This interactive shows \(\vec{r}_{AB}\text{,}\) the displacement vector from \(\vec{A}\) to \(\vec{B}\) and the corresponding unit displacement vector \(\lambda_{AB}\text{.}\)
You may change \(\vec{A}\) and \(\vec{B}\) by moving the red and blue dots. Click the dot to switch between \(x\)-\(y\) mode and \(z\) mode. Coordinates of \(\vec{A}\) and \(\vec{B}\) can also be entered into the table directly.
Figure 2.5.4. Unit Vectors in Space

Example 2.5.5. Component in a Specified Direction.

Determine the components of a \(\kN{5}\) force \(\vec{F}\) acting at point \(A\text{,}\) in the direction of a line from \(A\) to \(B\text{.}\) Given: \(A =\m{ \left ( 2,3,-2.1 \right )}\) and \(B = \m{\left ( -2.5, 1.5, 2.2 \right )}\)
We will take the solution one step at a time.
Draw a good diagram.
The interactive in Figure 2.5.4 may be useful for this problem.
Find the displacement vector from \(A\) to \(B\text{.}\)
\begin{align*} \vec{AB} \amp=\m{\langle-4.5,-1.5,4.3\rangle} \end{align*}
\begin{align*} \vec{AB} \amp =\left(B_x-A_x \right )\ihat+\left(B_y-A_y \right )\jhat+\left(B_z-A_z \right )\khat\\ \amp =\m{\left [ \left(-2.5-2 \right )\ihat+\left(1.5-3 \right )\jhat+\left(2.2-(-2.1) \right )\khat \right ]}\\ \amp =\m{ \left(-4.5\ihat-1.5\jhat+4.3 \khat \right )}\\ \amp=\m{\langle-4.5,-1.5,4.3\rangle} \end{align*}
Find the magnitude of the displacement vector.
\begin{align*} \left|\vec{AB}\right |\amp = \m{6.402} \end{align*}
\begin{align*} \left|\vec{AB}\right |\amp =\sqrt{(\Delta_x)^2+(\Delta_y)^2+(\Delta_z)^2}\\ \amp =\sqrt{\m{(-4.5)^2+(-1.5)^2+4.3^2 }^2}\\ \amp =\sqrt{40.99 \m{}^2 }\\ \amp = \m{6.402} \end{align*}
Find the unit vector pointing from \(A\) to \(B\text{.}\)
\begin{align*} \widehat{\vec{AB}} \amp =\left\langle -0.7,-0.23,0.67\right \rangle \end{align*}
\begin{align*} \widehat{\vec{AB}}\amp= \left \langle \frac{\Delta_x}{|\vec{AB}|},\frac{\Delta_y}{|\vec{AB}|},\frac{\Delta_z}{|\vec{AB}|} \right \rangle \\ \amp =\left \langle \frac{-4.5}{6.402},\frac{-1.5}{6.402},\frac{4.3}{6.402}\right \rangle\\ \widehat{\vec{AB}} \amp =\left\langle -0.7,-0.23,0.67\right \rangle \end{align*}
Find the force vector.
\begin{gather*} \vec{F}_{AB}= \kN{ \left \langle -3.51,-1.17,3.36 \right \rangle } \end{gather*}
\begin{align*} \vec{F}_{AB} \amp = F_{AB} \; \widehat{\vec{AB}}\\ \amp =\kN{5} \left \langle -0.7,-0.23,0.67\right \rangle\\ \amp = \kN{ \left \langle -3.51,-1.17,3.36 \right \rangle } \end{align*}
Given the properties of unit vectors, there are some conceptual checks you can make after computing unit vector components which can prevent subsequent errors.
  • The signs of unit vector components need to match the signs of the original position vector.
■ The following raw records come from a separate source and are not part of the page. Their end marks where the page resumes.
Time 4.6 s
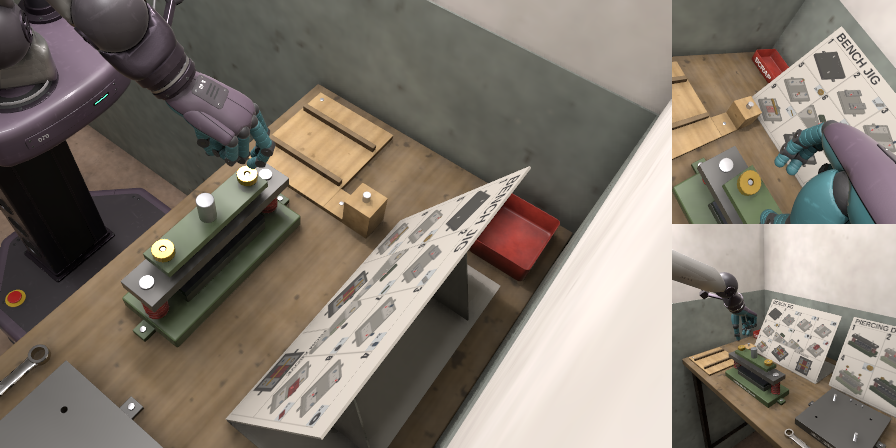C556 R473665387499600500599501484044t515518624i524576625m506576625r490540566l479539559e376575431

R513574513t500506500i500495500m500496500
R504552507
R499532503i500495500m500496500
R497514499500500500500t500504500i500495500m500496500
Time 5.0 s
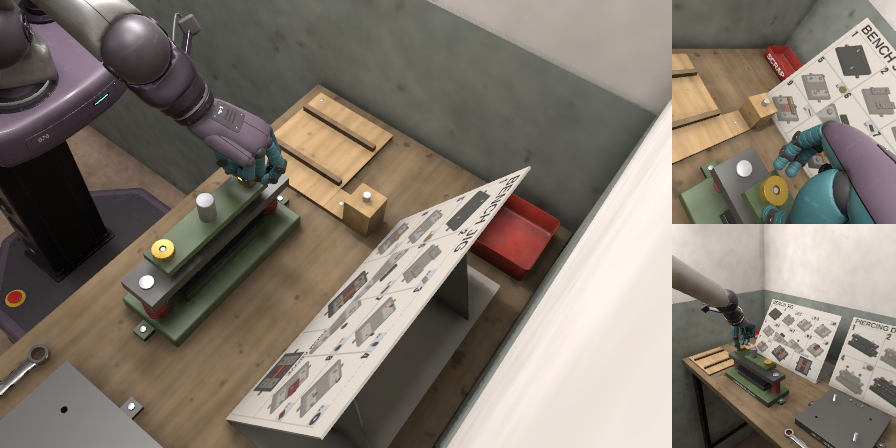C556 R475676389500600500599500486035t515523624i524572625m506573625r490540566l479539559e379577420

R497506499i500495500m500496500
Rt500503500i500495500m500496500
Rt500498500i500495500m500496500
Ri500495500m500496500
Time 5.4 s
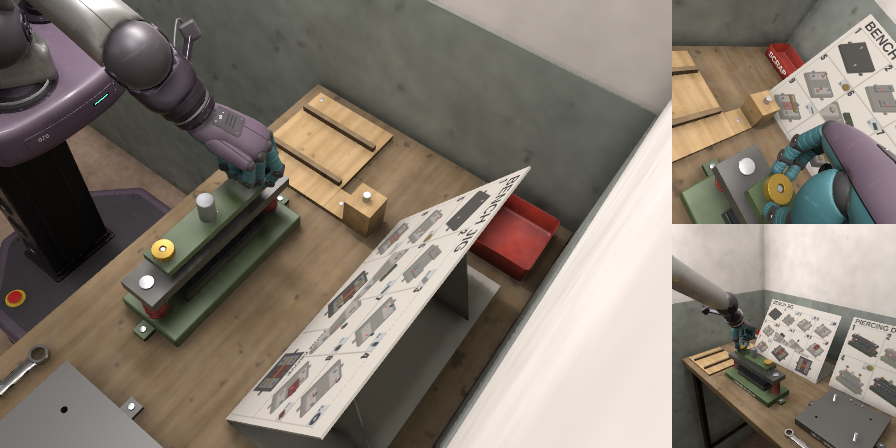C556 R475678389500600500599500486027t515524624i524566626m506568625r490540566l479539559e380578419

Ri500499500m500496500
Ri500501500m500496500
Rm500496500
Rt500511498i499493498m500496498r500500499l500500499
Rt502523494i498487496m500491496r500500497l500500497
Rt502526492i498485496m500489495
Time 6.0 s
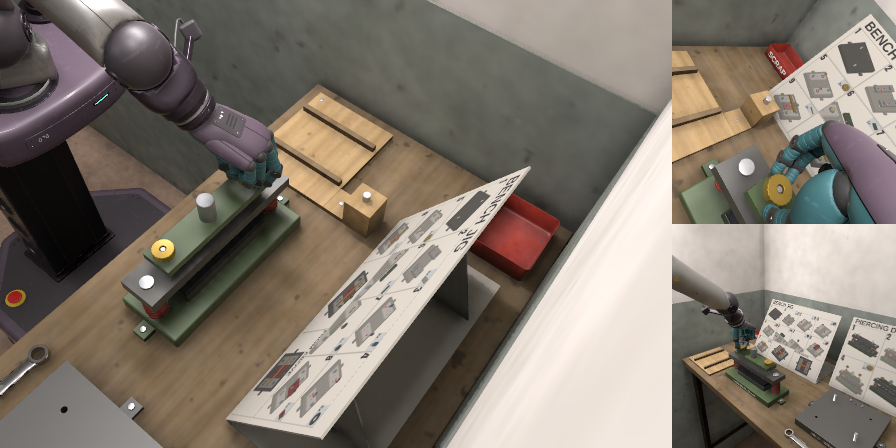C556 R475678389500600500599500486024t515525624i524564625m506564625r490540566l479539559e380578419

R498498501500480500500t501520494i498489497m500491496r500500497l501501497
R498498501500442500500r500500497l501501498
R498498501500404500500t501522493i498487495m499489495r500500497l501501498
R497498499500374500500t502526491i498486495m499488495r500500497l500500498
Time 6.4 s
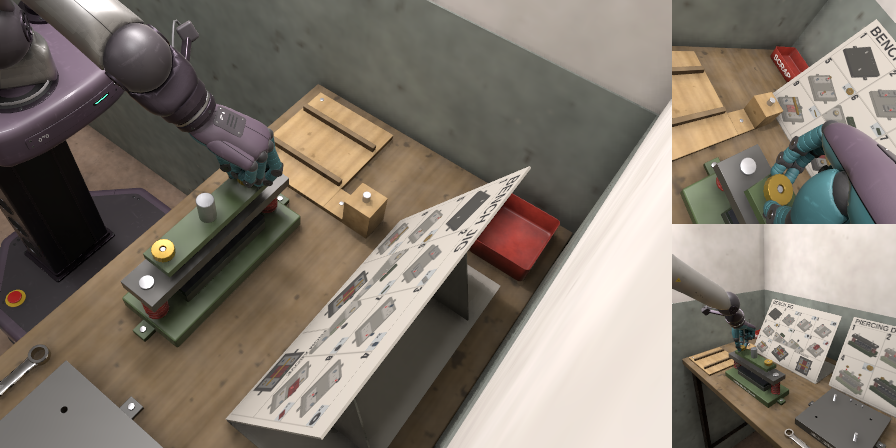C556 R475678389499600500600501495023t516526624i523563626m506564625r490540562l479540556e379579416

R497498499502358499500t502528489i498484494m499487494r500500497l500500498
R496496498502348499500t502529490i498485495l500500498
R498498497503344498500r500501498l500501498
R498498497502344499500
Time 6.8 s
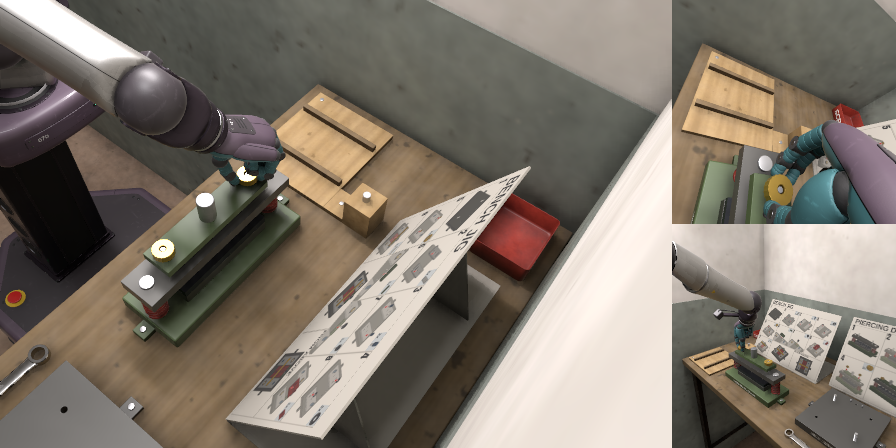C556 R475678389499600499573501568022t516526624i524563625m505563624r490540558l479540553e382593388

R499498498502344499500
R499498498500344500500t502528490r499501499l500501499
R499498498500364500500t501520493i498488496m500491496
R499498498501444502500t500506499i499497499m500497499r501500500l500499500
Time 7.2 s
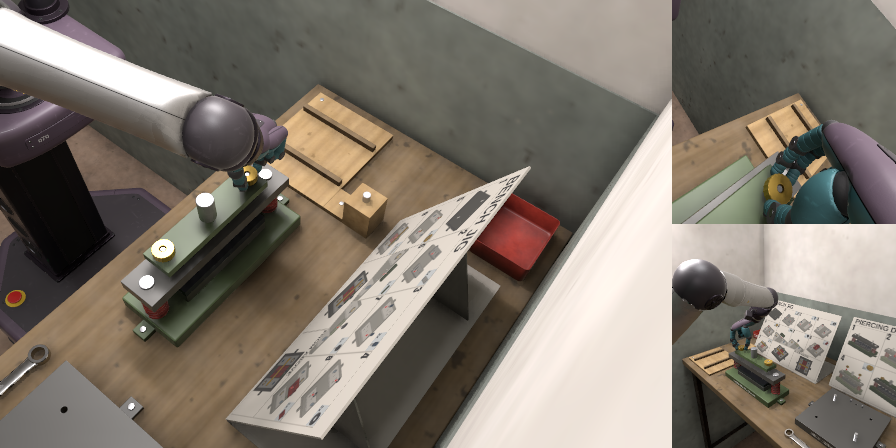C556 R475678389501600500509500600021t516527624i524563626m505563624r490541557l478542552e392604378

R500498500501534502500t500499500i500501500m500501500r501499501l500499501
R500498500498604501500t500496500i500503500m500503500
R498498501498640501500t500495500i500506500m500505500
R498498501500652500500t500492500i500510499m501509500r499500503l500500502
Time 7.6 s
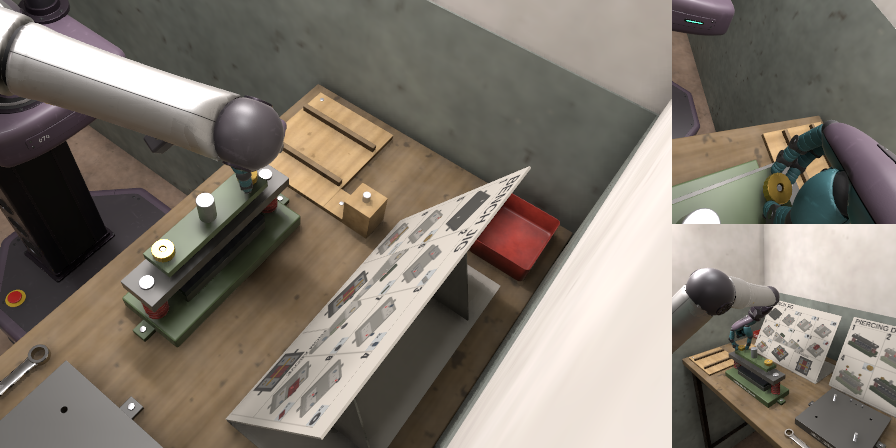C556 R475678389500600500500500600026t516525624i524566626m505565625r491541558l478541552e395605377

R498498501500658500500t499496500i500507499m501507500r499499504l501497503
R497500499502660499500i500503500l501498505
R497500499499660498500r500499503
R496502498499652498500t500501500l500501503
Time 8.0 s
A unit vector has the same line of action and sense as the position vector but is scaled down to one unit in magnitude.
  • Components of a unit vector must be between -1 and 1. If the magnitude of a unit vector is one, then it is impossible for it to have rectangular components larger than one.

Subsection 2.5.4 Unit Vectors and Direction Cosines

If you look closely at the right side of equation (2.4.1), you will see that each equation consists of a component divided by the total vector magnitude. These are the same equations just used to find unit vectors. Thus, the cosine of each direction cosine angle collectively also computes the components of the unit vector; hence we can write an equation for \(\hat{\vec{A}}\text{,}\)i.e., the unit vector along \(\vec{A}\text{.}\)
\begin{equation*} \hat{\vec{A}}=\cos \theta_x\ \ihat +\cos \theta_y\ \jhat + \cos \theta_z\ \khat \end{equation*}
Combining the Pythagorean Theorem with our knowledge of unit vectors and direction cosine angles gives this result: if you know two of the three direction cosine angles you can manipulate the following equation to find the third.
\begin{equation} \cos^2 \theta_x + \cos^2 \theta_y +\cos^2 \theta_z = 1\tag{2.5.3} \end{equation}